I hadn’t even seen them go. Too busy with my stories and my deception. Bad mother.
Bad
mother. Molly waved at me from the top of the slide and then pushed off, squealing all the way to the bottom.
‘God,’ I said, waving back, trying to smile. ‘I wasn’t even looking.’
Anna gave me a sideways glance. ‘Don’t worry,’ she said. ‘I was.’
Hiya Dan,
I reckon it’ll go in a week. Quality album, that. Any longer and you’ve priced it too high.

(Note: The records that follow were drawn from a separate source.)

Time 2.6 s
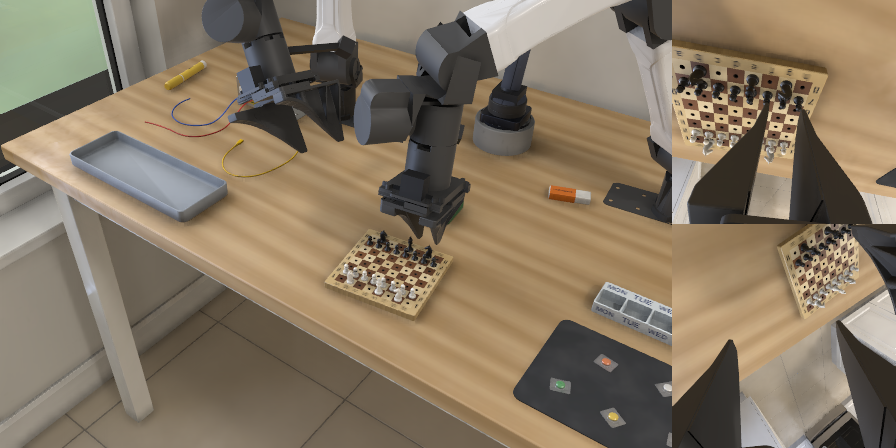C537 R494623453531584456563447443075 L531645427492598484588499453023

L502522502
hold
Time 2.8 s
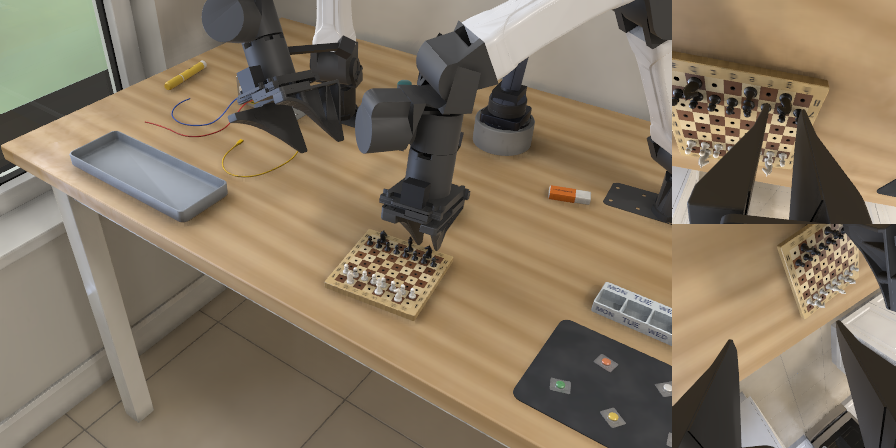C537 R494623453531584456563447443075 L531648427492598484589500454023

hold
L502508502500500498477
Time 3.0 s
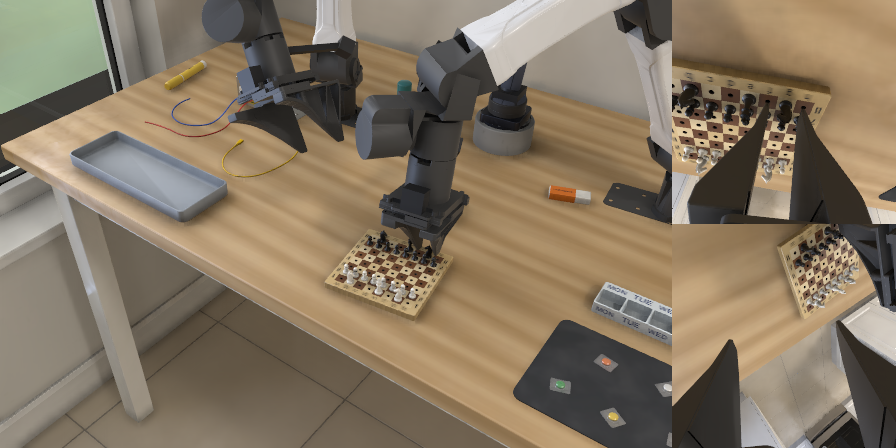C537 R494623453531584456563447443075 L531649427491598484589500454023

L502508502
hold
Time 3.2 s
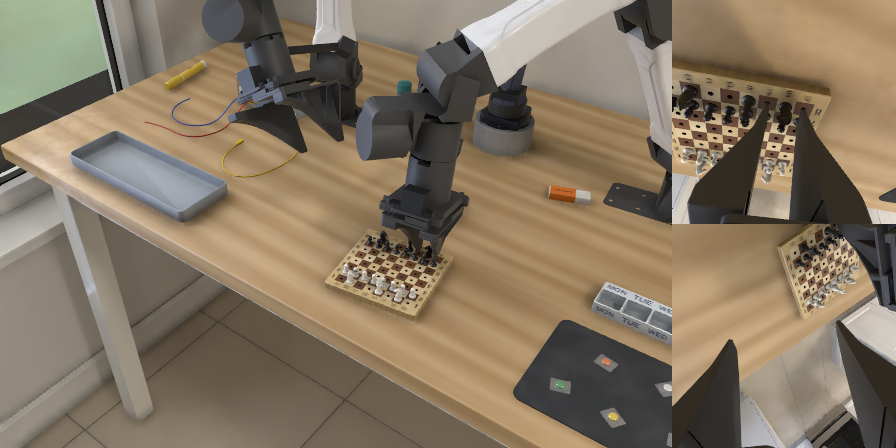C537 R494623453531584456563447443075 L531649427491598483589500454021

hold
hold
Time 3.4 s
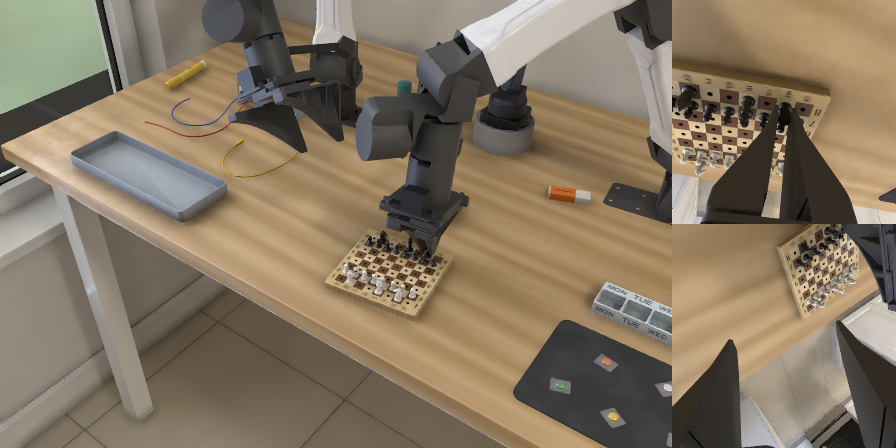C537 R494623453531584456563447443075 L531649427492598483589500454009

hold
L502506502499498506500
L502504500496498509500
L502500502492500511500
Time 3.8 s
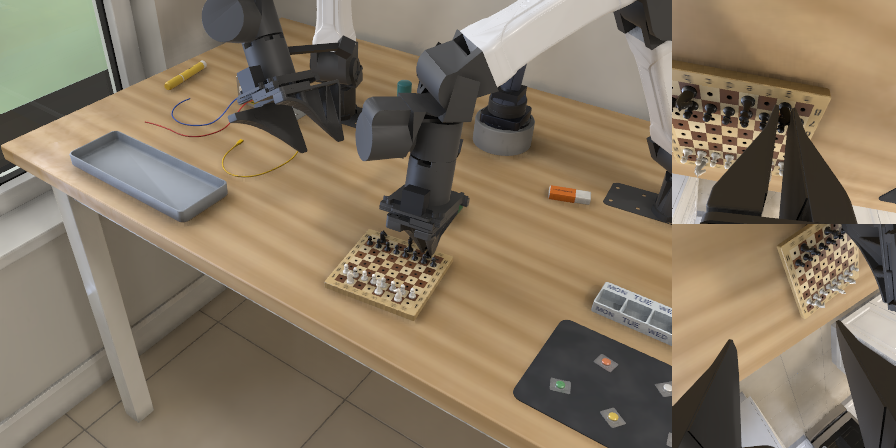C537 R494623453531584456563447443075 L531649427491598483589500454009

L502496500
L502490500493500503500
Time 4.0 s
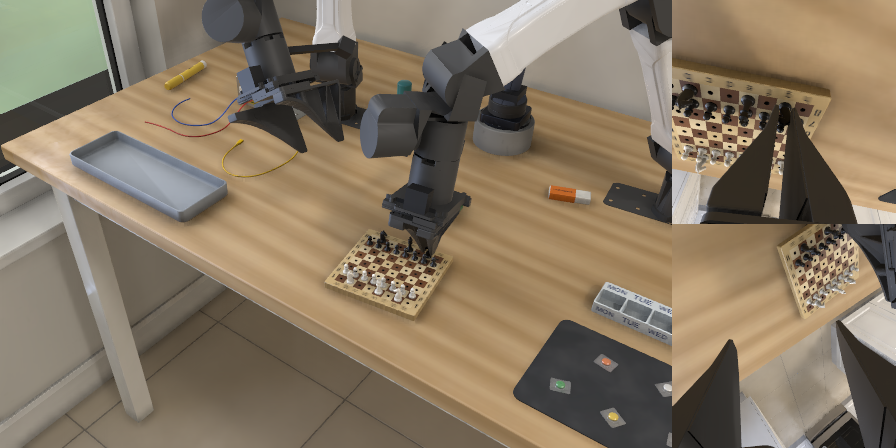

A pint at the end of March sounds great. I’ve got a lot on with work again this month, but hopefully I’ll be able to get out of some of it, and meet you. Give my love and happy returns to your mum.
Sadie x
Danny’s mum had always adored me. She had ambushed me on the High Street one day, not long after Danny had dumped me, clasped me to her hard, high bosom with a squeezing hug, and told me, ‘My son is an idiot, and I’ve told him as much, Sadie. I am so sorry.’
I had dissolved into tears and we’d stood there, clasped together outside Marks and Spencer, as I dripped snot and tears on her flowered polyester chest. That had been the last time I had seen her.

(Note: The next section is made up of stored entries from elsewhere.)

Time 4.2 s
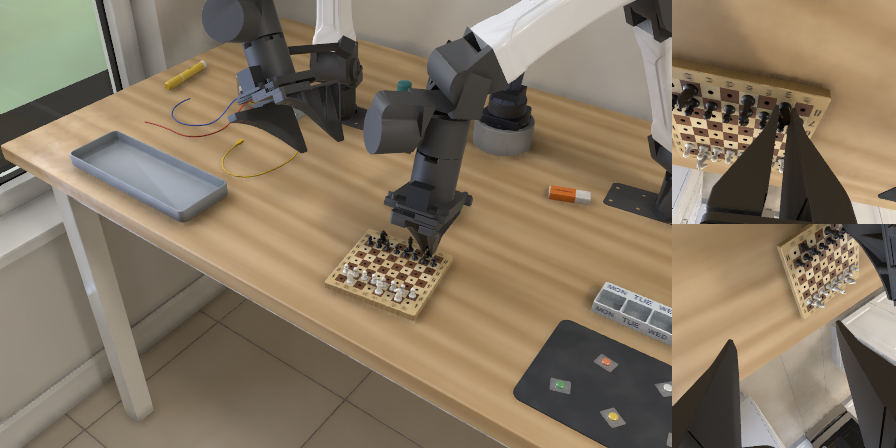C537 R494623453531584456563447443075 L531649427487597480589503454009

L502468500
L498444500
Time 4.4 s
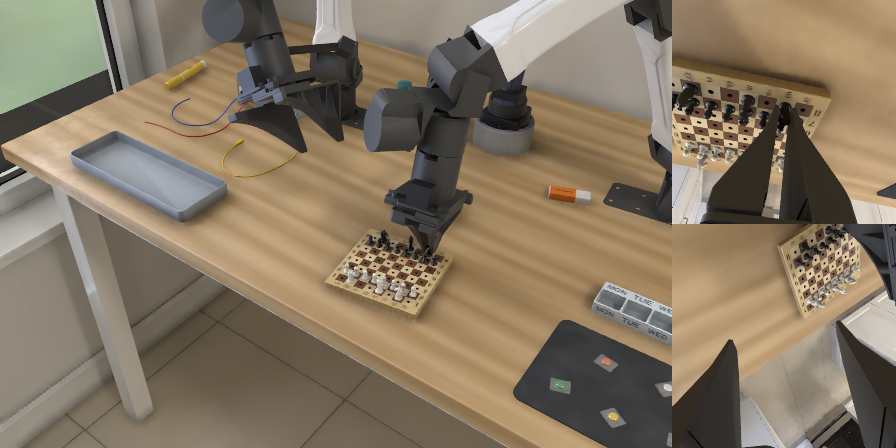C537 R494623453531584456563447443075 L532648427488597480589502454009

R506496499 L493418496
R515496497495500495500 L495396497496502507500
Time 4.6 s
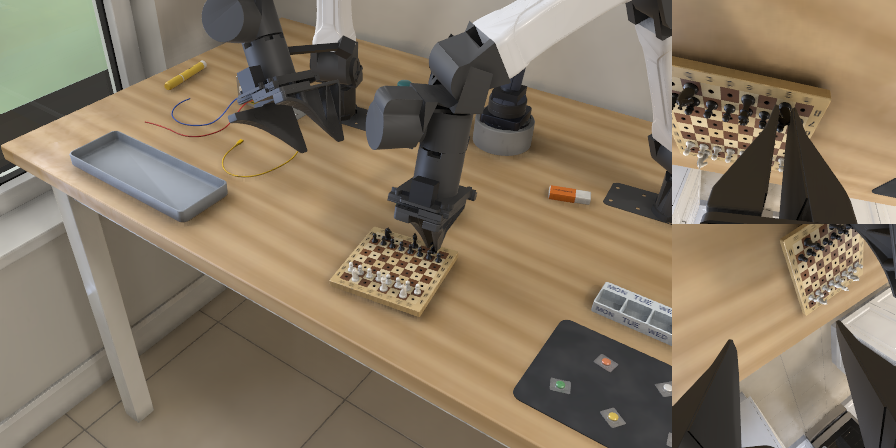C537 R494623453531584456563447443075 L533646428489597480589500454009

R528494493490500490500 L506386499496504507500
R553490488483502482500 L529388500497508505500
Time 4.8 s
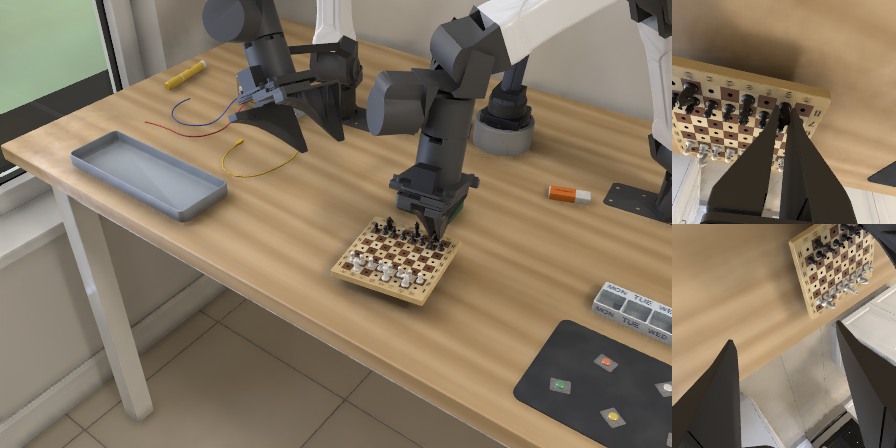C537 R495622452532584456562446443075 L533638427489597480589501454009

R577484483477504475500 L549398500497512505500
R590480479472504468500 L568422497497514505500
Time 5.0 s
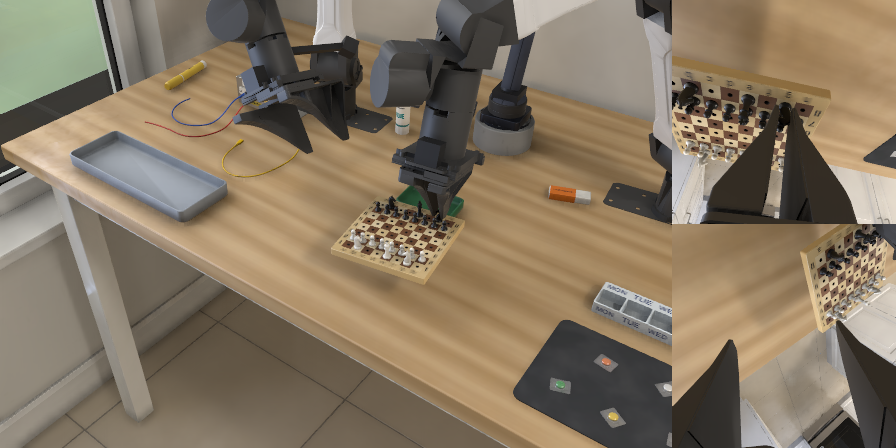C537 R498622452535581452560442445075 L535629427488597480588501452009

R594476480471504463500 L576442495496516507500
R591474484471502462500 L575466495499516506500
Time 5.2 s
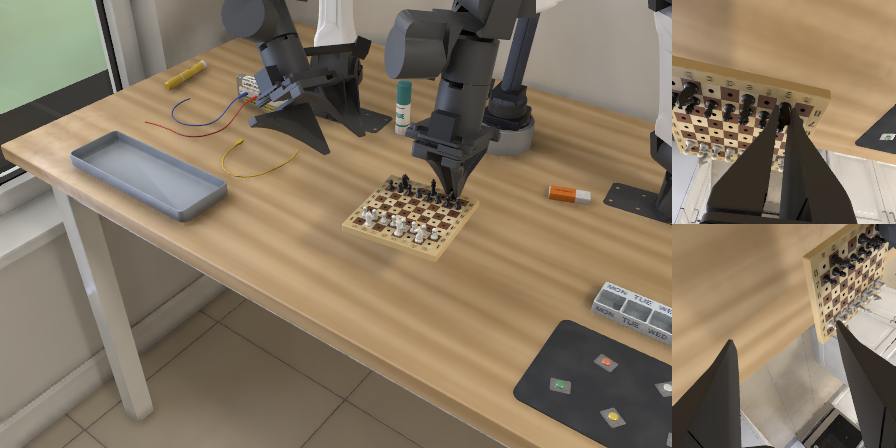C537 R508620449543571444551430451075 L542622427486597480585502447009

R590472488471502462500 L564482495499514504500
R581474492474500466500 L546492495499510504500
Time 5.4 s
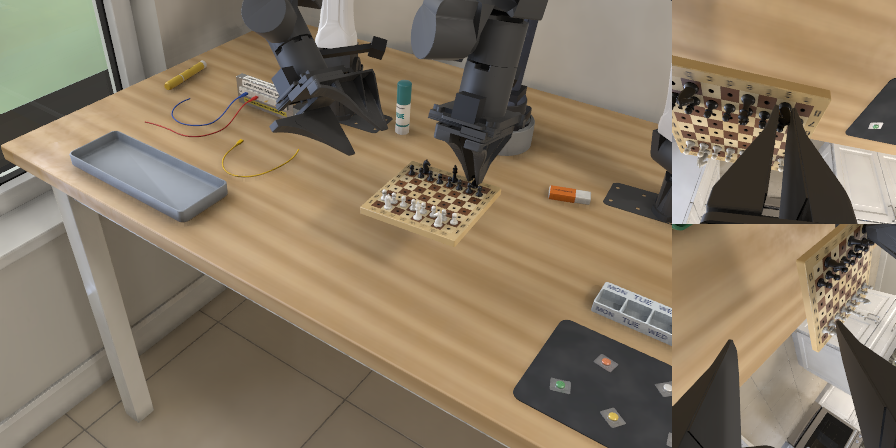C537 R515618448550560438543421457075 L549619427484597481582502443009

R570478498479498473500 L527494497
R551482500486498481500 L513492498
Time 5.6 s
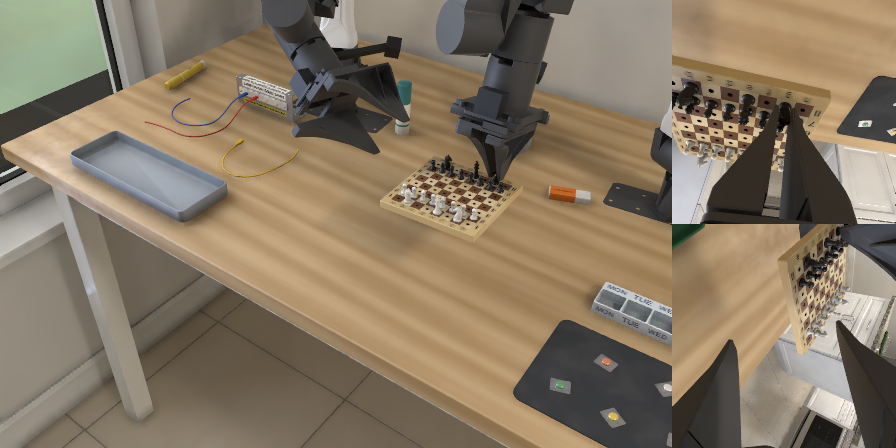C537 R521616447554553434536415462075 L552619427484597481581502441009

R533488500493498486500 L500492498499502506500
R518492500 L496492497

Still, I wasn’t quite sure she would love me so much if she could see me now, nursing a vodka in the Albert, waiting to meet Mark. The other man. Wouldn’t have liked that one bit.
I shoved Mrs Cooper out of my head, ordered her to leave the pub at once. No point getting the guilts now. I was here, same table as last time, watching for the door to swing open and Mark to appear. Mark. Who, as of this evening, was going to be my lover. Maybe. Probably. The thought made me feel sick with nerves, half-frightened, half-euphoric. What I was doing was wrong. I knew that. But it was like the man had said himself – it was too late to stop.
My heart started to thud as I saw the door pushed open. And then he was there, eyes straight over to the table and me, mouth curling in satisfaction. He strode over. My hands were trembling.
‘You came,’ he said.
He bent down and kissed my mouth, steadied himself with a hand on my back.
I kissed him back, eyes closed blindly against the rest of the pub, ears deaf to the jukebox. My nerves vanished as my pulse quickened. This was right. Sod everyone else. This was right, me and Mark. This was good.
He pulled away eventually, looked at me. Grinned. ‘Do you always wear that to go running?’
I looked down at my clothes. It had been like being fourteen again, dressing in secretly tarty clothes and covering myself up with something baggy and unsexy to sneak out in. Alex hadn’t given me a second look as I’d swished by him in my tracksuit. Yet, once in the pub, I had unzipped and discarded my tracksuit top to reveal a low-cut black top, with a black satin bra underneath. And although my tracksuit bottoms were still on, underneath them were matching black satin knickers, tiny enough to be practically indecent. Just in case Mark happened to find his way there.
‘The Chanel was in the wash,’ I said, pretending to shrug.
‘Same again?’ he asked, indicating my glass on the table.
I nodded. ‘Better make it a double,’ I told him.
Ten minutes later, we had left the pub. ‘Where?’ I asked.
‘This way,’ he said. He took my hand and we walked towards the park in silence. Stupid questions kept popping into my head. By the way, Mark, what’s your second name? I feel like I ought to know. And what do you do again? I think I was too drunk to take it in when we first met. And, most important of all, what star sign are you, anyway?
I said nothing. Thought about the warmth of his hand in mine instead. Wondered where he was taking me.
We were on a side-street behind the pub. Industrial-sized waste bins, high brick walls, unlit office buildings. As he opened the door of one red-brick, two-storey unit, I was hit by a flood of irrational fears. What if he was a serial killer? What if this was all a trick to lure me in and chop me up? My children would never see me again. Nathan would have no memory of me whatsoever but Molly would cry every night, ‘Where’s my mummy? I want my mummy!’ And Alex would have to say . . .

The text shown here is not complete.